Dr. Robert Davies, President of the AMA Section of Diagnostic Imaging, notes that community radiology clinics owned by physicians have enormous up-front, staffing and capital costs which account for roughly 70% of annual billings. There are over 125 of these community clinics, with more than 600 installations of high-tech medical equipment representing investment of approximately $400 Million into the public health care system, in just this one area. “A typical radiology clinic in the community employs 15 – 20 people and costs $3 Million or more to build and equip with high-tech medical imaging equipment and IT systems. All of this must be deducted from the doctor’s gross billings to Alberta Health, not to mention the rent, medical supplies, personal protective equipment for staff and patients, special licensing costs, and so on,” said Dr. Davies. 

It is also important to remember that medical doctors incur large debt financing their education and medical training, which typically lasts eight years, plus two to eight more years of post graduate training. This debt must be serviced when they are in practice. 

Although they are not overly optimistic about being heard, the AMA will be consulting with Alberta Health about the release of a Physician Sunshine List and pointing out the need to contextualize gross billing data for an honest public discussion about physician compensation. “Do I think Alberta Health will take any steps to ensure the information they release is an accurate measure of what physicians earn?” asked Dr. Molnar rhetorically. “No, I think they’re going to provide a list of names with raw billings attached. That’s why we are proactively setting the record straight.” 

Dr. Molnar also said that AMA will be raising some concerns about protecting the privacy and security of some physicians and their families in certain circumstances. “Many of our members have extended families in other, more dangerous, parts of the world or do charity work in these places through programs such as Doctors Without Borders. In these cases, attaching a name to billings could actually pose a real security threat, and there needs to be a mechanism to address this. In any case, it’s not necessary to identify individuals in order to be transparent about payments.” 

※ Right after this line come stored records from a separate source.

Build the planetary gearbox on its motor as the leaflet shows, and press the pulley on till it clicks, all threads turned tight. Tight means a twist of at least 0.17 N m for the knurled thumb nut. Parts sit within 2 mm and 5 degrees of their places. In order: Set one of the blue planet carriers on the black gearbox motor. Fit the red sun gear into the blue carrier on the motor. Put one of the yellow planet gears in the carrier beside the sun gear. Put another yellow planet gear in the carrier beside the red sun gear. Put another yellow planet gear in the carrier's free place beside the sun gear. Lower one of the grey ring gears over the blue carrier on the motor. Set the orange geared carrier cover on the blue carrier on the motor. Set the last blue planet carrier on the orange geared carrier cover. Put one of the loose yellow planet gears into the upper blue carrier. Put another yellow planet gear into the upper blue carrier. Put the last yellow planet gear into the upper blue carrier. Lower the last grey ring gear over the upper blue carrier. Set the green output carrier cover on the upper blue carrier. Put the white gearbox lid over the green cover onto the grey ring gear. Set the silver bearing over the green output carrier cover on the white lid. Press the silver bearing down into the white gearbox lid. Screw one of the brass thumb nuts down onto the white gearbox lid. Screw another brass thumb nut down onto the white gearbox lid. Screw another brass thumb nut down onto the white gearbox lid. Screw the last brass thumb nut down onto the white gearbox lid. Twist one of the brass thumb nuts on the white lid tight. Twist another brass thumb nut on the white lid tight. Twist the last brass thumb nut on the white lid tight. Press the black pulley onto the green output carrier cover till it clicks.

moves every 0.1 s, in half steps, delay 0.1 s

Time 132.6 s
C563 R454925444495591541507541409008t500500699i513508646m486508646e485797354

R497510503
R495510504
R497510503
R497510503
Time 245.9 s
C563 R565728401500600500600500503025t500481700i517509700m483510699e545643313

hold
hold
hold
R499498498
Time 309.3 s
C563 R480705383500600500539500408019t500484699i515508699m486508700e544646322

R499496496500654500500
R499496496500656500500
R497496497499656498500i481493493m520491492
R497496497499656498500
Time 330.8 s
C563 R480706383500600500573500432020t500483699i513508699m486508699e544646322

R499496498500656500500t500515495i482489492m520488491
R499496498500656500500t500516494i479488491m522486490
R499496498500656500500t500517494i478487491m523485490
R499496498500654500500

Producing a physician sunshine list in 2020 (based upon 2019 billings or earlier) adds an additional complication in the form of COVID-19 that will significantly distort the information presented to the public. Gross billings of prior years in no way reflect the current situation for medical practices. Like many small business owners, physicians have experienced a dramatic 50 - 80% drop in revenue during the crisis that will take some time to recover. While business revenues remain well below pre-COVID levels, medical practices are weathering a drastic increase in overhead costs associated with personal protective equipment for doctors, staff and patients, enhanced cleaning and safety protocols that are particularly critical for their clinical businesses. 


Background Information

  • View a copy of Context Matters: The Facts About Physician Compensation in Alberta
  • The vast majority of Alberta’s physicians are compensated using a Fee-for-Service (FFS) model, where they bill the public healthcare system according to a schedule of fees associated with specific care provided to patients. Other payment models such as Alternative Relationship Plans (ARPs) or Academic Alternative Relationship Plans (AARPs) are not included in this analysis.